Help needed. Switched ISPs and now my internal network is sub par

[revelstone777]

I recently switched from Xfinity to ATT fiber and my network performance has gone to hell. I put the fiber gateway into passthru and assigned the mac of the router and that much seems to work. I can web into my Blue Iris and home automation systems from outside just fine. Internally, everything is slow. Web searches are painfully slow and even wifi seems to be intermittent. I'm running an RT-AX88, not a pro with the latest Merlin build on it. In DHCP I have 8.8.8.8 and 8.8.2.2 configured for DNS servers. When I run Speedtest through my router i get <400MB, when I connect directly to the gateway wifi I get >900MB. Any ideas? Did I miss something in the gateway?

Hal

 

[ColinTaylor]

In DHCP I have 8.8.8.8 and 8.8.2.2 configured for DNS servers.

8.8.2.2 is not a valid address. You probably meant to use 8.8.4.4.

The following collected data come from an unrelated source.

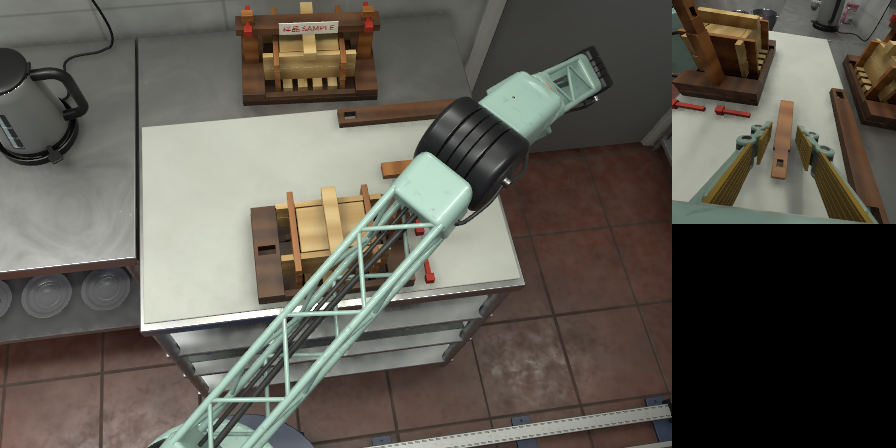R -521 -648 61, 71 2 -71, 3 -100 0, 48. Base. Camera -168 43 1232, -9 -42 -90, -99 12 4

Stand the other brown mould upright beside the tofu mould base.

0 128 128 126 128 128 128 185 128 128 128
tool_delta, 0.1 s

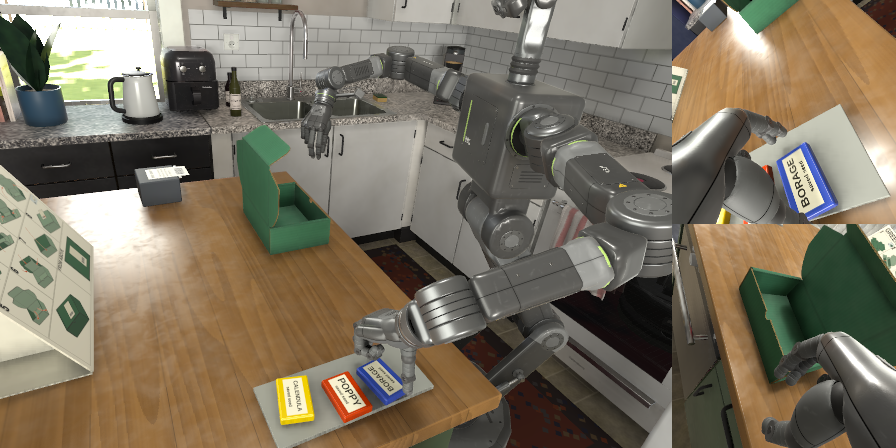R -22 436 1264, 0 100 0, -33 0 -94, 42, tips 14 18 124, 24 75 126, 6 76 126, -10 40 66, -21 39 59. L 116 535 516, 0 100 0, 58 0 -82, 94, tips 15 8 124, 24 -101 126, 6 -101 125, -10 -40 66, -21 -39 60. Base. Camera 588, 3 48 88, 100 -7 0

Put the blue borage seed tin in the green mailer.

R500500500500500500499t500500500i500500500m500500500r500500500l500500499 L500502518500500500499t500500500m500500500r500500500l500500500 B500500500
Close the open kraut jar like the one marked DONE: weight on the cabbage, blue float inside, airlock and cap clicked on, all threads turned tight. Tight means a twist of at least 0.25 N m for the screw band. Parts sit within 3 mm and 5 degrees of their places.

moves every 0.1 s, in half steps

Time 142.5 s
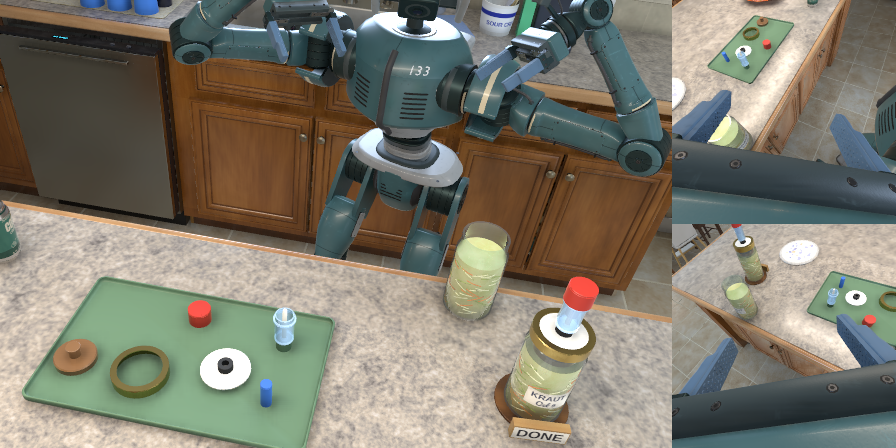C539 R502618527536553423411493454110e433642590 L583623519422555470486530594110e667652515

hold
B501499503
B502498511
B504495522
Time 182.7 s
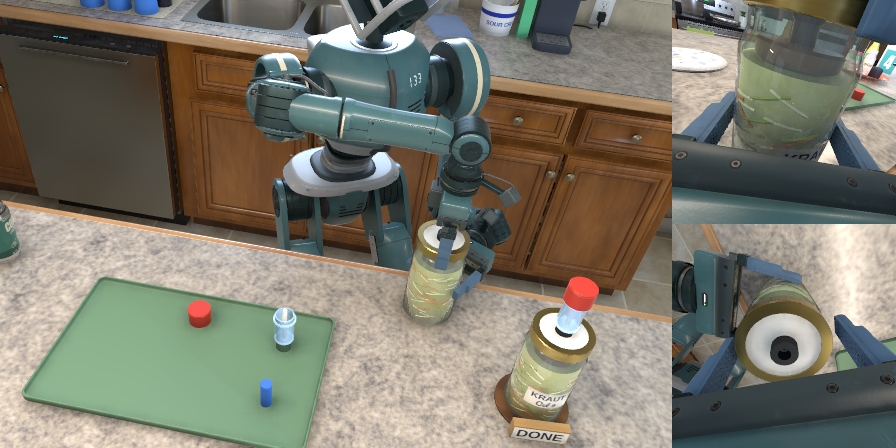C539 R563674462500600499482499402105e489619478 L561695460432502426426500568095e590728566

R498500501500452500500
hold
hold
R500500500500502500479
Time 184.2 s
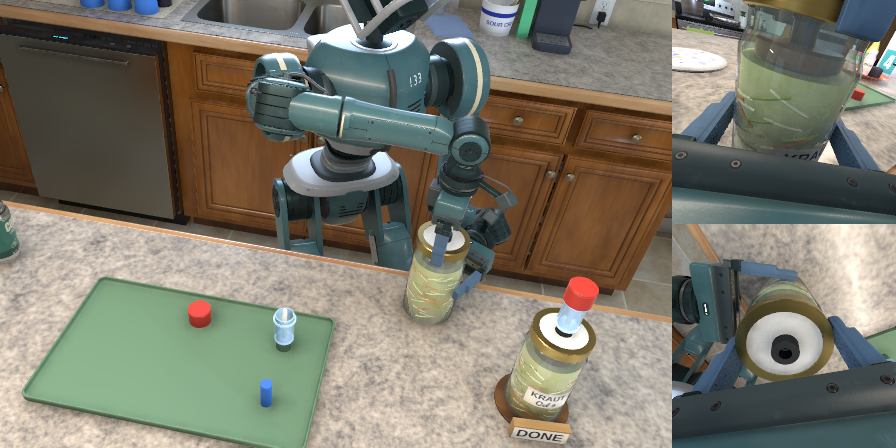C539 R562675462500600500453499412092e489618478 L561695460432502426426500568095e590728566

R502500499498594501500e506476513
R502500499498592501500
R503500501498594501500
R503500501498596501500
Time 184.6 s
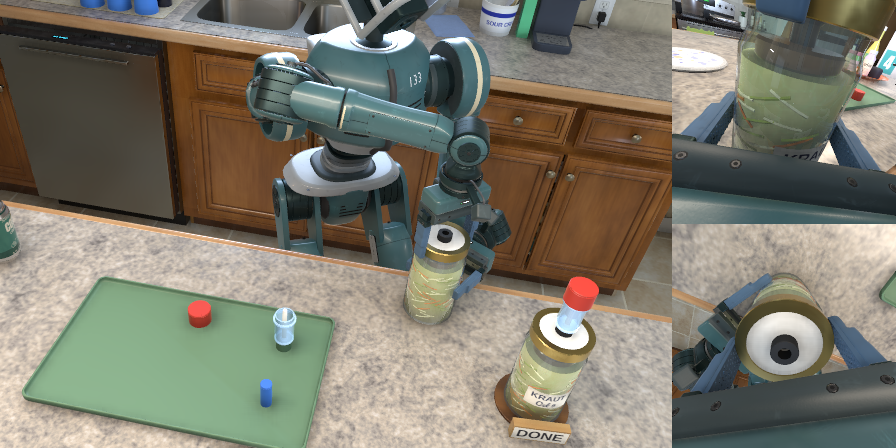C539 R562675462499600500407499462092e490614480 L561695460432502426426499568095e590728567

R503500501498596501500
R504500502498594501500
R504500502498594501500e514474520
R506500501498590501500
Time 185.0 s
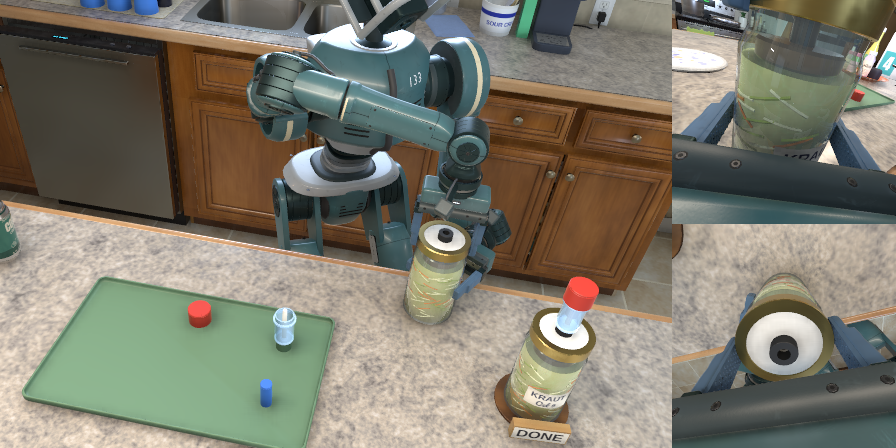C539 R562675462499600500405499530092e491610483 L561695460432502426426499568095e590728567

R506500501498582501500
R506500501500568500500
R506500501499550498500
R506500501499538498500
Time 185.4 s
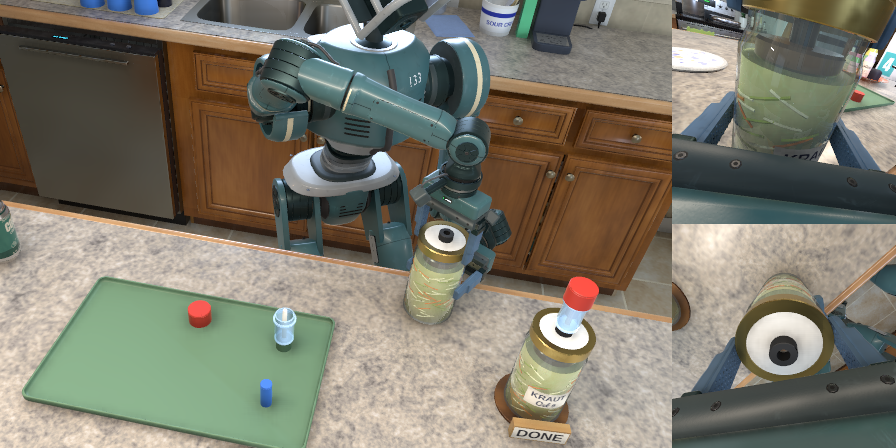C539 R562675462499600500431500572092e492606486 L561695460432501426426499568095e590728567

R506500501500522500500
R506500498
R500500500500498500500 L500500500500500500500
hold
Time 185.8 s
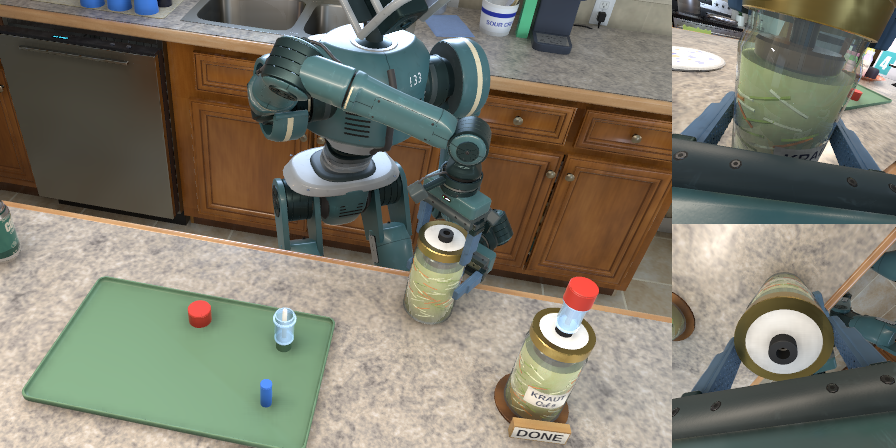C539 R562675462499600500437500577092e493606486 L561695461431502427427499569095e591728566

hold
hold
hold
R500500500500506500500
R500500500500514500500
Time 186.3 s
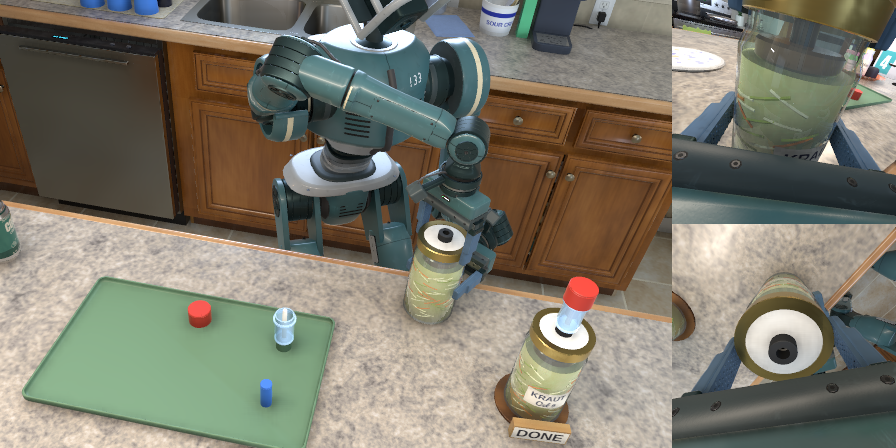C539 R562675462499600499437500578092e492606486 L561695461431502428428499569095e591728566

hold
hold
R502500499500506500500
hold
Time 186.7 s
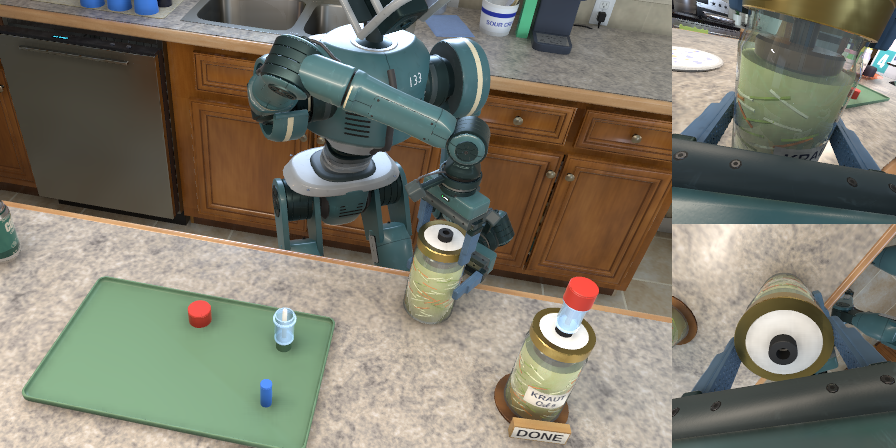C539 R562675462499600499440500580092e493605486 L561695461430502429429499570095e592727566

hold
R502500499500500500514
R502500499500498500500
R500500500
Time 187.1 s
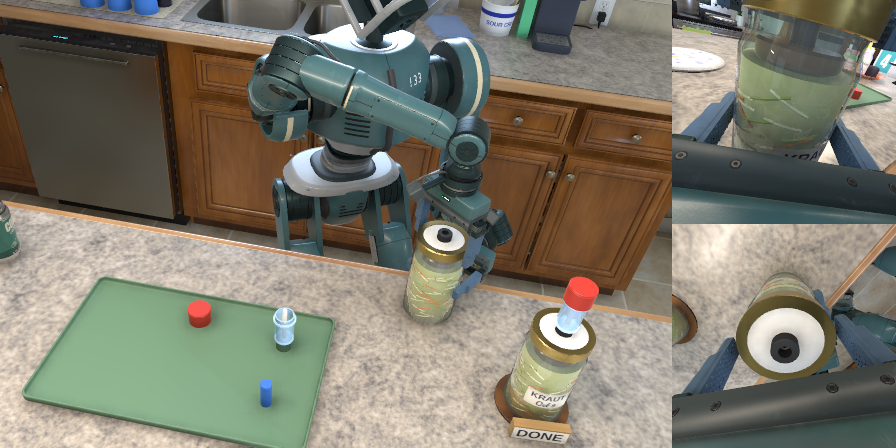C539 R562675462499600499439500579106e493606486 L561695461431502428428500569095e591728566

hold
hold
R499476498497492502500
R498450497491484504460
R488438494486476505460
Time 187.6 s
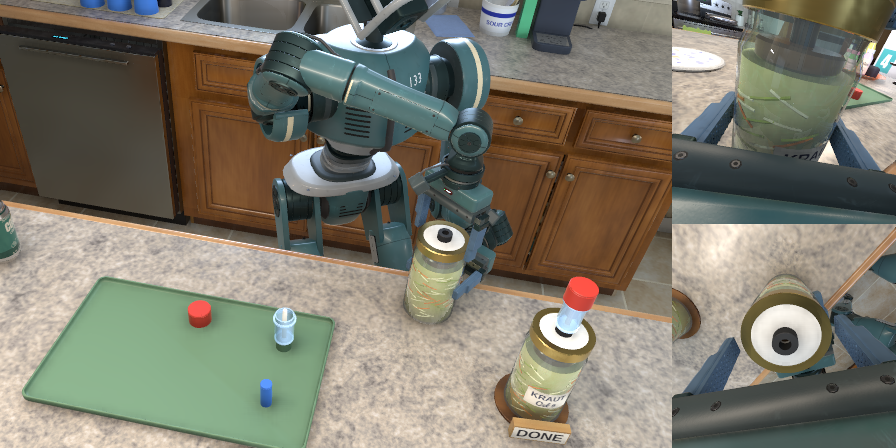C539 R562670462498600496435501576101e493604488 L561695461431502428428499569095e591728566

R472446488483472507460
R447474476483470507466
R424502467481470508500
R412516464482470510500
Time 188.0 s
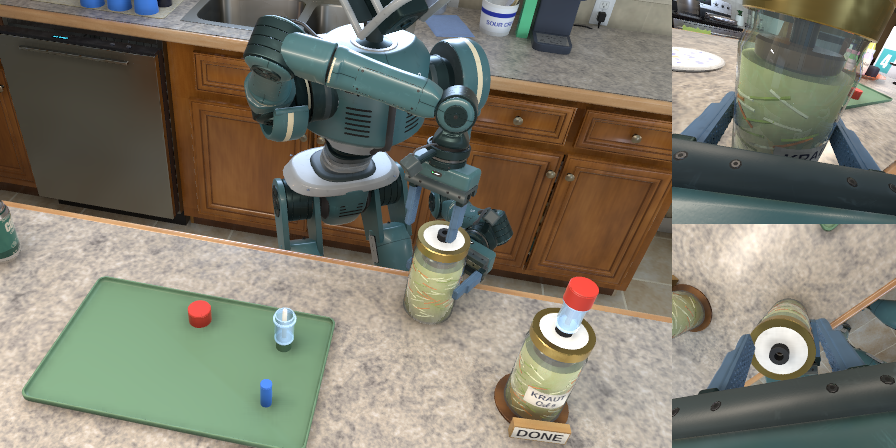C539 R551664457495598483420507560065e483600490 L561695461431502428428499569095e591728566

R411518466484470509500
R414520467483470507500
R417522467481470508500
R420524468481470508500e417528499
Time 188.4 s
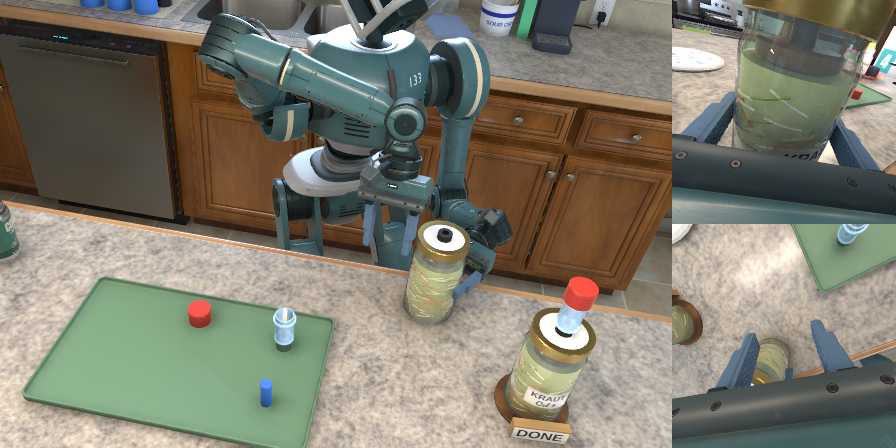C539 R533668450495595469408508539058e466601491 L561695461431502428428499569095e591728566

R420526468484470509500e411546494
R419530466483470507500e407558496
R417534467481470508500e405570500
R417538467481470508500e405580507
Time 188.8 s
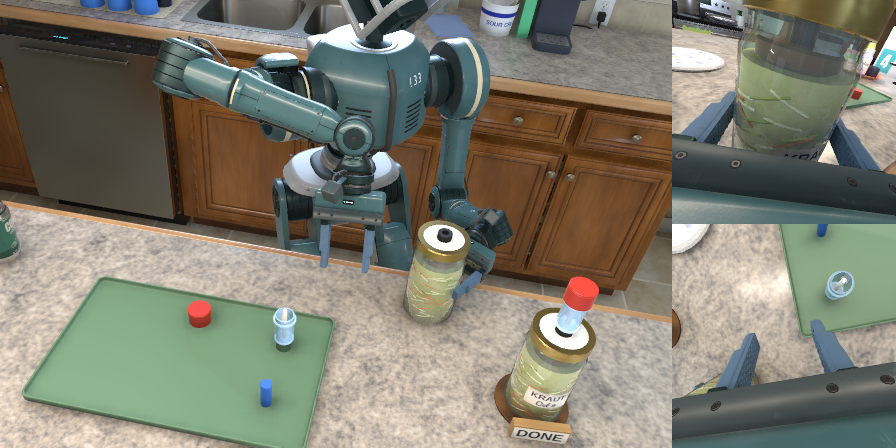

Have you put these addresses in the LAN - DHCP Server > DNS Server 1/2 settings? If so, don't. Leave those DNS fields empty. If you want to use those Google DNS servers rather than your ISP's servers put the addresses in the WAN - Internet Connection > DNS Server settings.

When I run Speedtest through my router i get <400MB, when I connect directly to the gateway wifi I get >900MB.

Ignore the router's built-in speed test and run the test from a LAN client. Your speed can become limited by the router's CPU if you've enabled options like QoS and AiProtection.

 

[Analog-1]

Even with the AT&T gateway in passthrough it's still doing a double nat there is no way around it. Just something to understand.

 

[bennor]

I recently switched from Xfinity to ATT fiber and my network performance has gone to hell.

Do you need the ATT provided router or gateway? If you have fiber they may have installed an "ONT" from which you can connect the ONT ethernet output direct to the Asus router WAN port rather than to the ATT provided router/gateway.

With some ATT router/gateway's you cannot really put it into true bridge mode or true passthrough mode. One may have to put the Asus router into the ATT router/gateway's DMZ zone to see if that works.

 

[Analog-1]

Do you need the ATT provided router or gateway?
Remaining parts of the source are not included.